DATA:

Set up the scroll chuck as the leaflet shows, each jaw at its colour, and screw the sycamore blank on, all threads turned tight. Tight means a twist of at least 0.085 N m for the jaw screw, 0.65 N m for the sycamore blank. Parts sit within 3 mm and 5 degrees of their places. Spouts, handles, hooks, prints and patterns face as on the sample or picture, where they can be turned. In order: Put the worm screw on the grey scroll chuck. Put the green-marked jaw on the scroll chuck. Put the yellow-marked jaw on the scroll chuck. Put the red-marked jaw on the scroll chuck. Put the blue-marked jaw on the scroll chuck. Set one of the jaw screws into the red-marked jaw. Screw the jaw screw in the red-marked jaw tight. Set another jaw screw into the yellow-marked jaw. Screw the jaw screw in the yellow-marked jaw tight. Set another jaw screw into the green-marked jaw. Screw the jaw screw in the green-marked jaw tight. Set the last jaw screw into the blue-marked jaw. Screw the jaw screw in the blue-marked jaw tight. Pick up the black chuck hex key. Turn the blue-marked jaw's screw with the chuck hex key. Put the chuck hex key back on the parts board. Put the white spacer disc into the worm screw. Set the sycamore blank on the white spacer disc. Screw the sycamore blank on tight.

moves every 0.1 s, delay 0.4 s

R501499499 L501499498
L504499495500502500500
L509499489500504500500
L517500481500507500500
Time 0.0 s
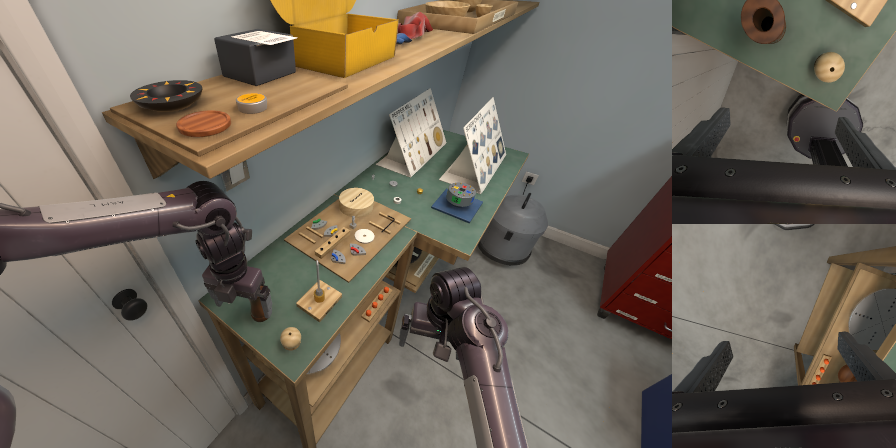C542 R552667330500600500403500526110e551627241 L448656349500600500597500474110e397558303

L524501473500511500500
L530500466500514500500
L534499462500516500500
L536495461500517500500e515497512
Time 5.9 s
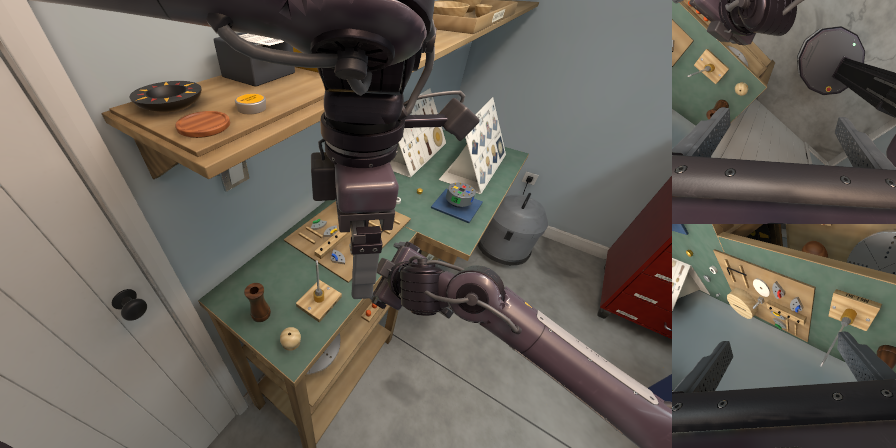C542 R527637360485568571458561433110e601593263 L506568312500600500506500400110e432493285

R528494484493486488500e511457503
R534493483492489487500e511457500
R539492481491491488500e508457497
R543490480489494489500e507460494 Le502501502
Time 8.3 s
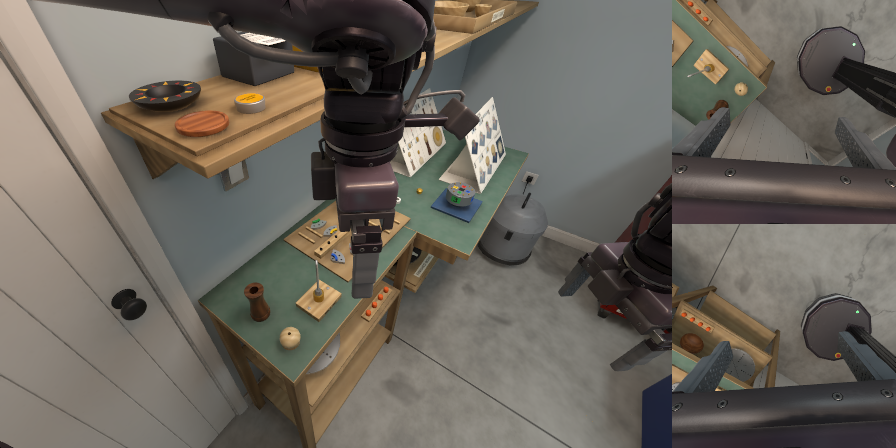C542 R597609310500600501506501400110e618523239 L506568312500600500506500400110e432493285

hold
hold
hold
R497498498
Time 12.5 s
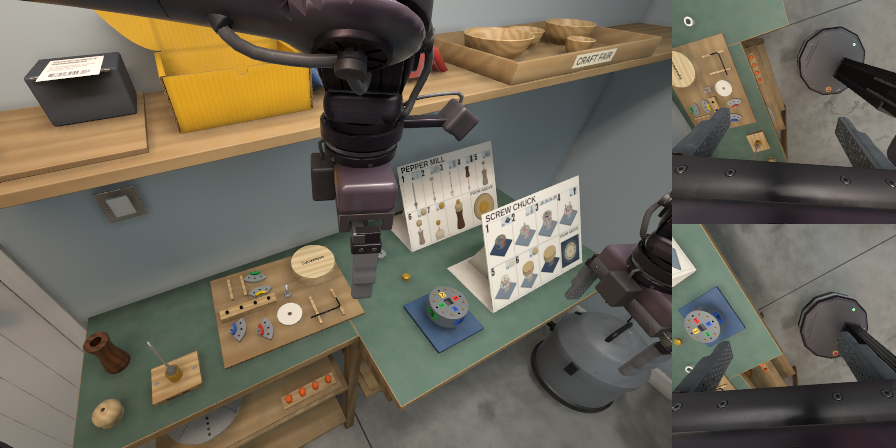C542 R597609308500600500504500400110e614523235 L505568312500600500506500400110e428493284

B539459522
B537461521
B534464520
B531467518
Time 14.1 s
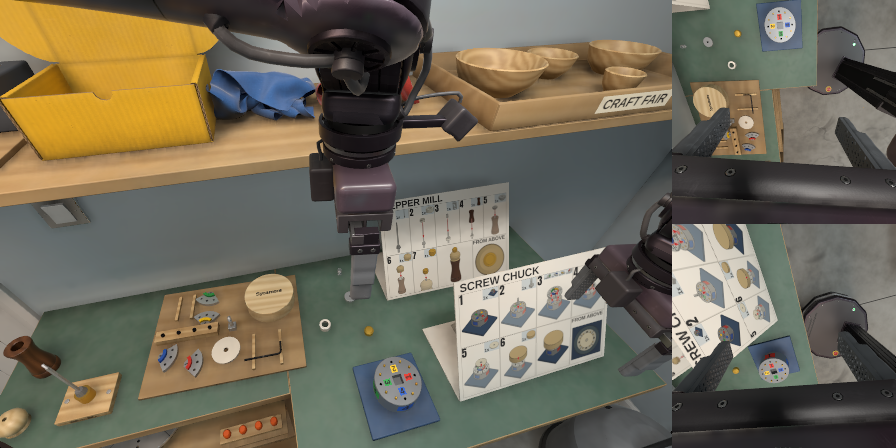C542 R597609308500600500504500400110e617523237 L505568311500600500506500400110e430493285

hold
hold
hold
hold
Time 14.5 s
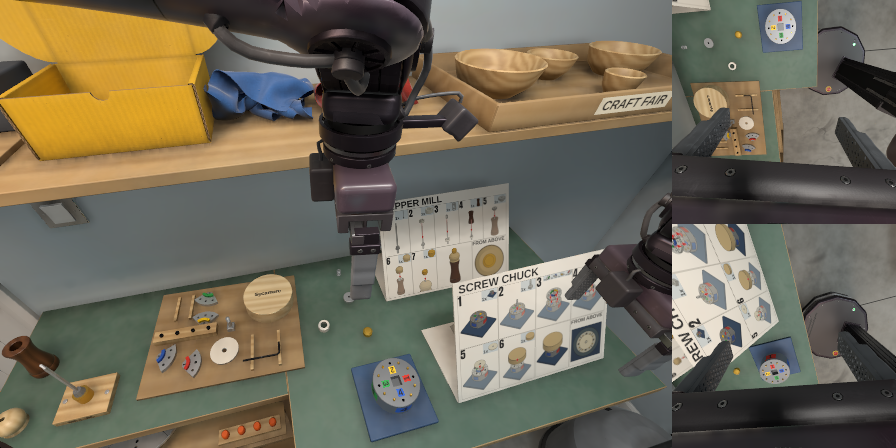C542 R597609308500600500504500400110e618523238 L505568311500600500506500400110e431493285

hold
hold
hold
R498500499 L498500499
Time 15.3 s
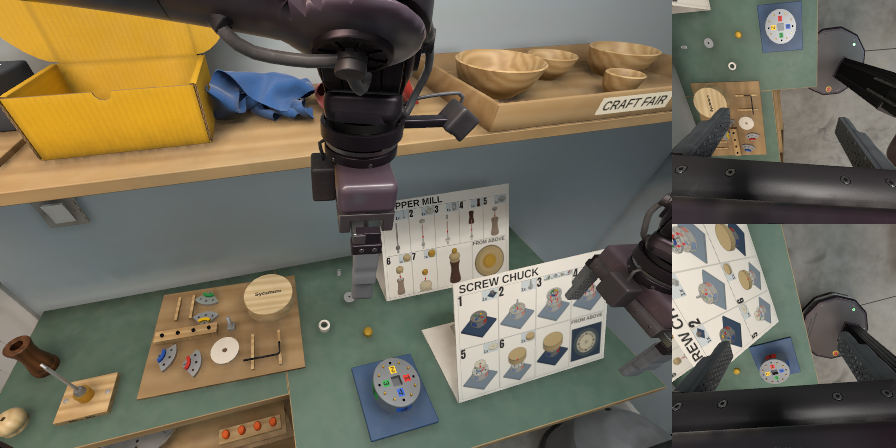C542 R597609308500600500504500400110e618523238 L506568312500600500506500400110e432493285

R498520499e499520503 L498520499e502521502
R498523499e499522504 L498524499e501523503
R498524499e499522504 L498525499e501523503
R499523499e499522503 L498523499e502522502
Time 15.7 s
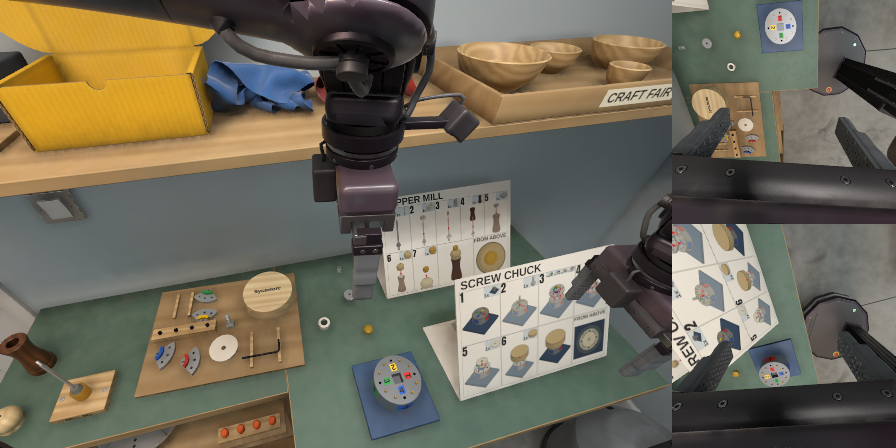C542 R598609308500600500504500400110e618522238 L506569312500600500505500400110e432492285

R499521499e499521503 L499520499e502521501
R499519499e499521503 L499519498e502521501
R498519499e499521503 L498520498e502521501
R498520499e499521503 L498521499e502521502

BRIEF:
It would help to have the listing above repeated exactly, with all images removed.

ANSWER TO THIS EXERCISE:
Set up the scroll chuck as the leaflet shows, each jaw at its colour, and screw the sycamore blank on, all threads turned tight. Tight means a twist of at least 0.085 N m for the jaw screw, 0.65 N m for the sycamore blank. Parts sit within 3 mm and 5 degrees of their places. Spouts, handles, hooks, prints and patterns face as on the sample or picture, where they can be turned. In order: Put the worm screw on the grey scroll chuck. Put the green-marked jaw on the scroll chuck. Put the yellow-marked jaw on the scroll chuck. Put the red-marked jaw on the scroll chuck. Put the blue-marked jaw on the scroll chuck. Set one of the jaw screws into the red-marked jaw. Screw the jaw screw in the red-marked jaw tight. Set another jaw screw into the yellow-marked jaw. Screw the jaw screw in the yellow-marked jaw tight. Set another jaw screw into the green-marked jaw. Screw the jaw screw in the green-marked jaw tight. Set the last jaw screw into the blue-marked jaw. Screw the jaw screw in the blue-marked jaw tight. Pick up the black chuck hex key. Turn the blue-marked jaw's screw with the chuck hex key. Put the chuck hex key back on the parts board. Put the white spacer disc into the worm screw. Set the sycamore blank on the white spacer disc. Screw the sycamore blank on tight.

moves every 0.1 s, delay 0.4 s

R501499499 L501499498
L504499495500502500500
L509499489500504500500
L517500481500507500500
Time 0.0 s
C542 R552667330500600500403500526110e551627241 L448656349500600500597500474110e397558303

L524501473500511500500
L530500466500514500500
L534499462500516500500
L536495461500517500500e515497512
Time 5.9 s
C542 R527637360485568571458561433110e601593263 L506568312500600500506500400110e432493285

R528494484493486488500e511457503
R534493483492489487500e511457500
R539492481491491488500e508457497
R543490480489494489500e507460494 Le502501502
Time 8.3 s
C542 R597609310500600501506501400110e618523239 L506568312500600500506500400110e432493285

hold
hold
hold
R497498498
Time 12.5 s
C542 R597609308500600500504500400110e614523235 L505568312500600500506500400110e428493284

B539459522
B537461521
B534464520
B531467518
Time 14.1 s
C542 R597609308500600500504500400110e617523237 L505568311500600500506500400110e430493285

hold
hold
hold
hold
Time 14.5 s
C542 R597609308500600500504500400110e618523238 L505568311500600500506500400110e431493285

hold
hold
hold
R498500499 L498500499
Time 15.3 s
C542 R597609308500600500504500400110e618523238 L506568312500600500506500400110e432493285

R498520499e499520503 L498520499e502521502
R498523499e499522504 L498524499e501523503
R498524499e499522504 L498525499e501523503
R499523499e499522503 L498523499e502522502
Time 15.7 s
C542 R598609308500600500504500400110e618522238 L506569312500600500505500400110e432492285

R499521499e499521503 L499520499e502521501
R499519499e499521503 L499519498e502521501
R498519499e499521503 L498520498e502521501
R498520499e499521503 L498521499e502521502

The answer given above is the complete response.